Par courrier du 12 août 1999, le ministre du Travail et de l’Emploi, ci-après dénommé « le ministre », refusa le permis de travail à Monsieur HANIC sur base des motifs suivants :

« Je suis au regret de vous faire savoir que faute d’éléments nouveaux je ne me vois pas en mesure de revenir sur ma décision du 23 janvier 1998 de vous refuser l’autorisation d’exercer une fonction ne nécessitant aucune qualification particulière.

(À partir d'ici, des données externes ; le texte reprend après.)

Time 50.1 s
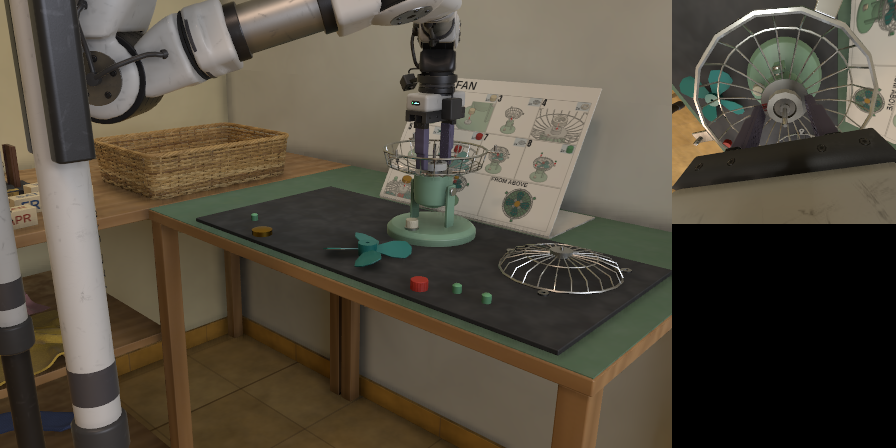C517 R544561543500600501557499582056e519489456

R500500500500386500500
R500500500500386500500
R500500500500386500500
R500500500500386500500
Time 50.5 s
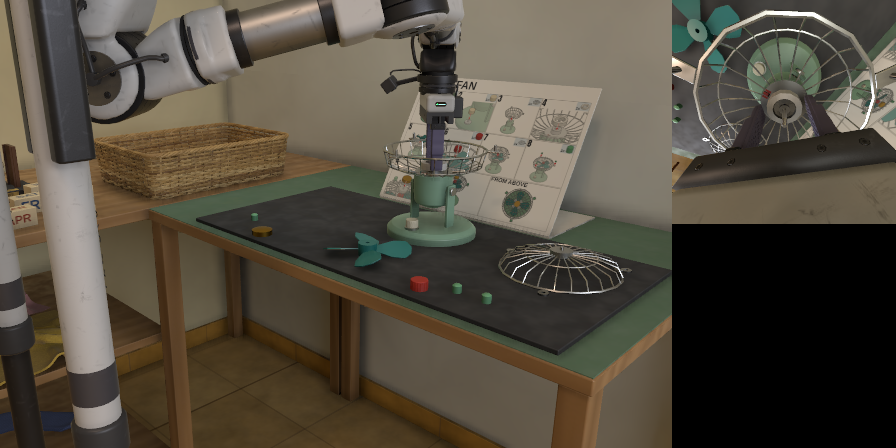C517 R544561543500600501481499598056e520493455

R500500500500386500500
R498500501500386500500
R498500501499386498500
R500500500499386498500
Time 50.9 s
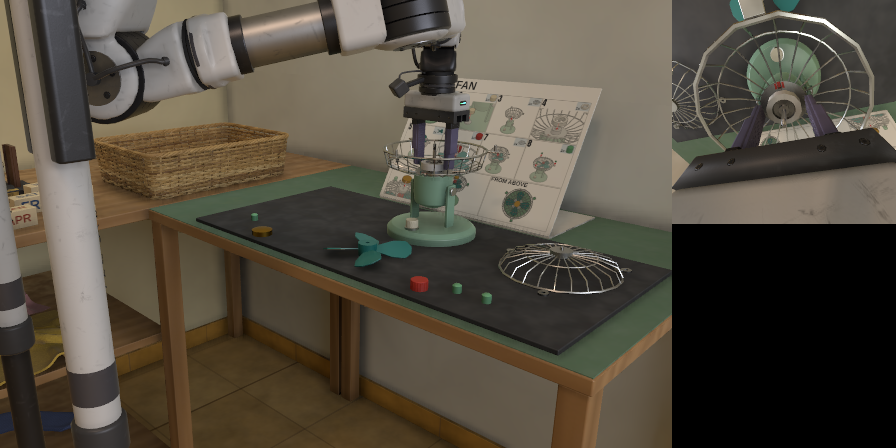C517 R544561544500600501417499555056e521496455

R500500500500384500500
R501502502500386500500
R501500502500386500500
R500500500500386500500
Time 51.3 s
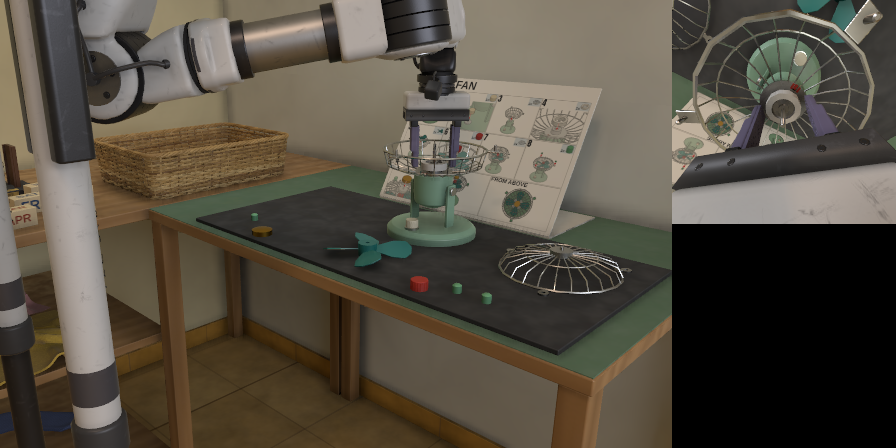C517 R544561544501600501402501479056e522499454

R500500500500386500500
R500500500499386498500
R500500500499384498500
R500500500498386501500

Je tiens à préciser que des demandeurs d’emploi pouvant exercer la fonction d’aide-

ouvrier, soit une fonction ne nécessitant aucune qualification particulière, et bénéficiant d’une priorité d’emploi, étaient et sont toujours disponibles sur place.

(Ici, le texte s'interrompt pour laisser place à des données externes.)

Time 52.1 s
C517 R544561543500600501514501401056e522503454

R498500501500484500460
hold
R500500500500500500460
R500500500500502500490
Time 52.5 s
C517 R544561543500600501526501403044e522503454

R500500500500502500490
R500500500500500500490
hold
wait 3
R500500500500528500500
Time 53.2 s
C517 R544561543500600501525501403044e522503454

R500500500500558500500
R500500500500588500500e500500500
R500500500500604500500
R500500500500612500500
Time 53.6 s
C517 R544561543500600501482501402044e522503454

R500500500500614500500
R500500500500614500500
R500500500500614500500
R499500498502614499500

Par ailleurs, vous avez été invité par le Ministère de la justice à quitter le territoire du Grand-Duché de Luxembourg ».

A l’encontre de cette décision ministérielle du 12 août 1999, Monsieur HANIC fit introduire un recours en annulation par requête déposée le 20 août 1999.

Le délégué du Gouvernement soulève en premier lieu l’irrecevabilité du recours pour cause de tardiveté en relevant plus particulièrement qu’une décision ministérielle du 23 janvier 1998 avait refusé au demandeur le permis de travail pour un poste de manœuvre non-

qualifié au motif notamment de la disponibilité de demandeurs d’emploi sur place, cette décision n’ayant pas été liée à un employeur déterminé, mais à l’exercice d’une activité salariée pour laquelle aucune qualification particulière n’était requise. Etant donné que la nouvelle demande du 5 mars 1999 visait pareillement un poste d’ouvrier non-qualifié et que le motif de la présence de demandeurs d’emploi bénéficiant d’une priorité à l’embauche se trouvait toujours vérifié, le courrier attaqué du 12 août 1999 se confinerait à préciser que le ministre ne se verrait pas en mesure de revenir sur sa décision antérieure de refus. Le représentant étatique conclut que la décision du 23 janvier 1998 aurait acquis autorité de chose décidée à défaut de recours intenté à son encontre et que le courrier du 12 août 1999 ne saurait être qualifié de décision nouvelle en l’absence de tout réexamen du dossier. Il ajoute qu’aucun fait nouveau comportant une modification de la situation juridique du demandeur ne se serait produit tout comme le demandeur n’aurait présenté aucun argument nouveau à l’appui de sa demande du 5 mars 1999, la circonstance que l’emploi en cause soit offert par un autre employeur étant sans incidence face à l’identité de la fonction offerte.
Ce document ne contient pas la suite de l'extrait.